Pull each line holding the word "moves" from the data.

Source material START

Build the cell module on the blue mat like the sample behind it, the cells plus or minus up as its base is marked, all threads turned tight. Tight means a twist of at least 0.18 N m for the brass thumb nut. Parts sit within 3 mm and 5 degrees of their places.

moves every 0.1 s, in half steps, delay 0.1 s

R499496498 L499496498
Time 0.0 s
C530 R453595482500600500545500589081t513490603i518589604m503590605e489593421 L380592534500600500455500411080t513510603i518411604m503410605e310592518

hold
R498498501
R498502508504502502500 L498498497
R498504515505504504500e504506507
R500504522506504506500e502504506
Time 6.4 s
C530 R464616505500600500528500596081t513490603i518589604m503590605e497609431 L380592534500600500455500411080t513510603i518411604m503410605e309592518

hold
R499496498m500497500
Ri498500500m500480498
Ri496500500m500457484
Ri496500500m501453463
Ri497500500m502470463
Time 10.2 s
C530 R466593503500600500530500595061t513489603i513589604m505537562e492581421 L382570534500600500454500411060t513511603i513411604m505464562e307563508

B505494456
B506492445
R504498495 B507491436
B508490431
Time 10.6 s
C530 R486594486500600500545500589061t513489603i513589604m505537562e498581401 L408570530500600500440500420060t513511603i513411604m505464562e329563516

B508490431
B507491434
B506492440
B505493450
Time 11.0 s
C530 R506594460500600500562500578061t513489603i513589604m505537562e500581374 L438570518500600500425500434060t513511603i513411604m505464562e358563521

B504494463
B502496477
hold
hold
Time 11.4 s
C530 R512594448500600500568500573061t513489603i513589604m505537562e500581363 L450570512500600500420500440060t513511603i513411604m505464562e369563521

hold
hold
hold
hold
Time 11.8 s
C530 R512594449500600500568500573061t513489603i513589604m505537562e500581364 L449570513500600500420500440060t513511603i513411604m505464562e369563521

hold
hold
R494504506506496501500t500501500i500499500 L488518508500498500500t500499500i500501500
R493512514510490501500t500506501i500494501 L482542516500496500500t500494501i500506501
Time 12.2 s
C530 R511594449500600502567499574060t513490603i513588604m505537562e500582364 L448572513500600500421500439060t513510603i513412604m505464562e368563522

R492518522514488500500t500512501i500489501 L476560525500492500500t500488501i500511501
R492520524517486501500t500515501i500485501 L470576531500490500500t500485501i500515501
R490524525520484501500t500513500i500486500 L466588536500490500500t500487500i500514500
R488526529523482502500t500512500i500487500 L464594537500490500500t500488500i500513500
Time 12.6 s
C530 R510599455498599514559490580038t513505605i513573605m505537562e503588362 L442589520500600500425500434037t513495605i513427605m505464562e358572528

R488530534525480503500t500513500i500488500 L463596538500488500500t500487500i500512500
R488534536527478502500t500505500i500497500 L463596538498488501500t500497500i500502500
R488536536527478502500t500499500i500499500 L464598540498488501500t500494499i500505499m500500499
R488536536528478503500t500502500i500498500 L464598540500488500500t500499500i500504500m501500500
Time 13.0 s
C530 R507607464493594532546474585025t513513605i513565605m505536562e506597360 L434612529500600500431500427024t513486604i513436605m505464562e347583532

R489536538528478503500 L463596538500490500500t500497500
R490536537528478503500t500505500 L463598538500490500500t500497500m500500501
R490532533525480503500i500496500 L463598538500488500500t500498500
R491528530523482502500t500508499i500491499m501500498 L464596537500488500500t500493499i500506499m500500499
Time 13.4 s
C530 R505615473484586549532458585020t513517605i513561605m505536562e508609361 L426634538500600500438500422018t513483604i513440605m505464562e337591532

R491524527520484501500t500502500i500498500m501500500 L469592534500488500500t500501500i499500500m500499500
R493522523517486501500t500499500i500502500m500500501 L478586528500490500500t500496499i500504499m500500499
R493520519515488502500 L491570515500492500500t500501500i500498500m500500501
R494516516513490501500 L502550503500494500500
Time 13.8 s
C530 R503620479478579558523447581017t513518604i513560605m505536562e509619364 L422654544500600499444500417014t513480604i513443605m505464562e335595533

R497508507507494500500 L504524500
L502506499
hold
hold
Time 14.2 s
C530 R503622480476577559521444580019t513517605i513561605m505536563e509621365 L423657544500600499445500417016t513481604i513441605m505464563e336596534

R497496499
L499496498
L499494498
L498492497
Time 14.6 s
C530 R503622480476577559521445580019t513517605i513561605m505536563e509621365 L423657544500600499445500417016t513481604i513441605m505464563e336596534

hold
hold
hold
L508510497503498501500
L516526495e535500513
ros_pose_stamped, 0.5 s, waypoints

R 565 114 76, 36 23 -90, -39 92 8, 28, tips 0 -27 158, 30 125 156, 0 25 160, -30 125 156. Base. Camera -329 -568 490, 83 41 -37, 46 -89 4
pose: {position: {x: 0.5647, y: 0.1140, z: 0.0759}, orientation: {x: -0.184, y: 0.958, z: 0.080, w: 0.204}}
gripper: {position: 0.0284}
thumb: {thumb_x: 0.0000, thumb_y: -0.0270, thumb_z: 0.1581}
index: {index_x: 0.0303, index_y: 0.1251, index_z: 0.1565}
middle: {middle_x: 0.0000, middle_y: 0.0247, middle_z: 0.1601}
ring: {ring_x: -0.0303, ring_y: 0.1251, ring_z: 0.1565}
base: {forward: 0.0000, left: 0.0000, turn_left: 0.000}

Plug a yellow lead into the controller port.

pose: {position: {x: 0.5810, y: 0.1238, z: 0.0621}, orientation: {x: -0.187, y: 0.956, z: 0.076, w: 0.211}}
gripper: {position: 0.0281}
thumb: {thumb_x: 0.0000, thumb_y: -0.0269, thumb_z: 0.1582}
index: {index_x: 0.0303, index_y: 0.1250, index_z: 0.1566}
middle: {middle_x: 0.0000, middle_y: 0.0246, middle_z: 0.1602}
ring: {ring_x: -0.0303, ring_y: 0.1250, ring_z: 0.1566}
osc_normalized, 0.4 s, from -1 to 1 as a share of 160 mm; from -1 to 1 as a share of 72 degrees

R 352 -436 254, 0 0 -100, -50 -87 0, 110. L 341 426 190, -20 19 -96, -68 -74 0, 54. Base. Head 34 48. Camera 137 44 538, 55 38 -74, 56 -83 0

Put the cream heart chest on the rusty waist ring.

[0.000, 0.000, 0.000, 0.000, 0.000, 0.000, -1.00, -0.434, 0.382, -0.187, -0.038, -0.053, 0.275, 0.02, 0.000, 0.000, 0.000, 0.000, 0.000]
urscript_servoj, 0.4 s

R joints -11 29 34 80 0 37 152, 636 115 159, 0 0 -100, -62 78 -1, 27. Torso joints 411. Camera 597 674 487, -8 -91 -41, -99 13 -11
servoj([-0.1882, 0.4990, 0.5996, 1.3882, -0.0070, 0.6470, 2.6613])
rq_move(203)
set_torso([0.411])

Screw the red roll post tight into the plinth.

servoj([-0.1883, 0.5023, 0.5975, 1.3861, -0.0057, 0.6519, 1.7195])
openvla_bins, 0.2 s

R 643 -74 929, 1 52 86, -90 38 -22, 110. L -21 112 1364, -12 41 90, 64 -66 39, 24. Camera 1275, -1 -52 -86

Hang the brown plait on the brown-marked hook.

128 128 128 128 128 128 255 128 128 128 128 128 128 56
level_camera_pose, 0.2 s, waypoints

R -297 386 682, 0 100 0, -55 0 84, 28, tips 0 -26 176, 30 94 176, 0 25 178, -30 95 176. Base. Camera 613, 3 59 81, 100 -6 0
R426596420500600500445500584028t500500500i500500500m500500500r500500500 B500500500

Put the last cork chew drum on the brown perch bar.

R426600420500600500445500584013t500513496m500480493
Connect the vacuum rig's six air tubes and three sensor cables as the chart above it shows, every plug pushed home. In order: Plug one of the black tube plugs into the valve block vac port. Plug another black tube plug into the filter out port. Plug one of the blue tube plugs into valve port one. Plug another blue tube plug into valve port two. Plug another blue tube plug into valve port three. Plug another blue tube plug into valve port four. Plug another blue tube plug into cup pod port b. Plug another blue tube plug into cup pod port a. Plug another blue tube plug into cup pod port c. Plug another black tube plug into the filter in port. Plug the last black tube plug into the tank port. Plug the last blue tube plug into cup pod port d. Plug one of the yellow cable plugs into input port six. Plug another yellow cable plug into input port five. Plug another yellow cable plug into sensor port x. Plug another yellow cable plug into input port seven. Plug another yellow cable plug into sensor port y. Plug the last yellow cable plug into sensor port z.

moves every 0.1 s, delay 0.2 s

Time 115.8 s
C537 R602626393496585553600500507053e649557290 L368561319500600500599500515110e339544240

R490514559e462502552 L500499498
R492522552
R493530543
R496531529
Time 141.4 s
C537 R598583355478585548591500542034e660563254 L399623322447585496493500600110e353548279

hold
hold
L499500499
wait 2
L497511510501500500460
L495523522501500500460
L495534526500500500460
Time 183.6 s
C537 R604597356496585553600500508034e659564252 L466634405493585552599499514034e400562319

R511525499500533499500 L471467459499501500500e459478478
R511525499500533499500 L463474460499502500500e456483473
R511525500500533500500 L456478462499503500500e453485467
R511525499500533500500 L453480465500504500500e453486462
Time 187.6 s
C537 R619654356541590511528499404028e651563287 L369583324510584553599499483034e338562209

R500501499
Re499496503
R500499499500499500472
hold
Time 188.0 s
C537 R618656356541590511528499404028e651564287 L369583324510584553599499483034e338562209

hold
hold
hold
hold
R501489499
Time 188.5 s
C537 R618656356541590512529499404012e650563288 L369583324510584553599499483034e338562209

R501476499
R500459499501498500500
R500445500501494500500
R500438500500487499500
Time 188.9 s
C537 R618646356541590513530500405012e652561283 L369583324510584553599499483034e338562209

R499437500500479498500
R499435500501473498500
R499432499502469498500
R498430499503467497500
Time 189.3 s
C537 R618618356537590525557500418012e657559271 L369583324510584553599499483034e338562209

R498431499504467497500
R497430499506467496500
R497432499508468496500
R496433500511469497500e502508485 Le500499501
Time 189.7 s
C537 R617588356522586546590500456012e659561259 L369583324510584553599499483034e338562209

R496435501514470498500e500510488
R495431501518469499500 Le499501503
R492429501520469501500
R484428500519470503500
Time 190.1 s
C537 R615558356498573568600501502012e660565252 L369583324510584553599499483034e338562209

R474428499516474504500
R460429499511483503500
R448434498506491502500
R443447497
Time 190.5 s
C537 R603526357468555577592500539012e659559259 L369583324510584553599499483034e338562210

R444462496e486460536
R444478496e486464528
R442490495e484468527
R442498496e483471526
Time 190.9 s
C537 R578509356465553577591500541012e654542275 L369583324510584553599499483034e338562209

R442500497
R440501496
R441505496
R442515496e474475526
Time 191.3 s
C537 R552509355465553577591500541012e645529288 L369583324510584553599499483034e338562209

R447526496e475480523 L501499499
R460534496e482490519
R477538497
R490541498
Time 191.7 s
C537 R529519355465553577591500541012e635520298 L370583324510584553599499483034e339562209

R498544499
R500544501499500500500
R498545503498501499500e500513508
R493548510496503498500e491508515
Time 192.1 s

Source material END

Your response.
moves every 0.1 s, in half steps, delay 0.1 s
moves every 0.1 s, delay 0.2 s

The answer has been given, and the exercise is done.